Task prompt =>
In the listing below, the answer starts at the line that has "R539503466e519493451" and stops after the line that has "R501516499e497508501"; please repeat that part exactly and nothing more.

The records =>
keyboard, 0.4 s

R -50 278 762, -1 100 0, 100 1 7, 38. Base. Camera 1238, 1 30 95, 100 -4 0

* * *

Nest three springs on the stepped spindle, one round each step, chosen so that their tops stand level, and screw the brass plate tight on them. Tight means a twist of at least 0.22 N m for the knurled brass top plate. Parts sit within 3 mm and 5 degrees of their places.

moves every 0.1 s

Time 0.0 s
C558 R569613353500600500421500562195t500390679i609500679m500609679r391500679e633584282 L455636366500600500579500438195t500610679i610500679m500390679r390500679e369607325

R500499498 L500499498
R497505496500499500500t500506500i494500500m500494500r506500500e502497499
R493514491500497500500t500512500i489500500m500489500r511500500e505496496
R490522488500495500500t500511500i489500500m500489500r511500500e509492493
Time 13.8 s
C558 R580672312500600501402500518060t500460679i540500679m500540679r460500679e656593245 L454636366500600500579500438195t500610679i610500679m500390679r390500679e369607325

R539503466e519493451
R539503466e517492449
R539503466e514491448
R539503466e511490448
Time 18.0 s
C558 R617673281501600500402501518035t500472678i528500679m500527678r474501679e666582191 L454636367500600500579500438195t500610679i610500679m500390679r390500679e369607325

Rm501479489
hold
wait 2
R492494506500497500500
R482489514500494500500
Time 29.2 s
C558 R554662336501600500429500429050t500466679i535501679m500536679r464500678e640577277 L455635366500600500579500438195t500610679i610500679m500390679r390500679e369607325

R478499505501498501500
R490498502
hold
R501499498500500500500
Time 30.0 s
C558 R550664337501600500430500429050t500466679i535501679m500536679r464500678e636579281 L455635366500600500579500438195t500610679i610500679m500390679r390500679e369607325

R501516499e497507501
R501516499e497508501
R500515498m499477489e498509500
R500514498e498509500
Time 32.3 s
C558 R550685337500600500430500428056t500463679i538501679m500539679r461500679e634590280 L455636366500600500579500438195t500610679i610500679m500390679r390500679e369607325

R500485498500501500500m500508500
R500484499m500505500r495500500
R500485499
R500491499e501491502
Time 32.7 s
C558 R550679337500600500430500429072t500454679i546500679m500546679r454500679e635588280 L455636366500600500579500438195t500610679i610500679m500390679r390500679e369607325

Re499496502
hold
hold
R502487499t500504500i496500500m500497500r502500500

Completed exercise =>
R539503466e519493451
R539503466e517492449
R539503466e514491448
R539503466e511490448
Time 18.0 s
C558 R617673281501600500402501518035t500472678i528500679m500527678r474501679e666582191 L454636367500600500579500438195t500610679i610500679m500390679r390500679e369607325

Rm501479489
hold
wait 2
R492494506500497500500
R482489514500494500500
Time 29.2 s
C558 R554662336501600500429500429050t500466679i535501679m500536679r464500678e640577277 L455635366500600500579500438195t500610679i610500679m500390679r390500679e369607325

R478499505501498501500
R490498502
hold
R501499498500500500500
Time 30.0 s
C558 R550664337501600500430500429050t500466679i535501679m500536679r464500678e636579281 L455635366500600500579500438195t500610679i610500679m500390679r390500679e369607325

R501516499e497507501
R501516499e497508501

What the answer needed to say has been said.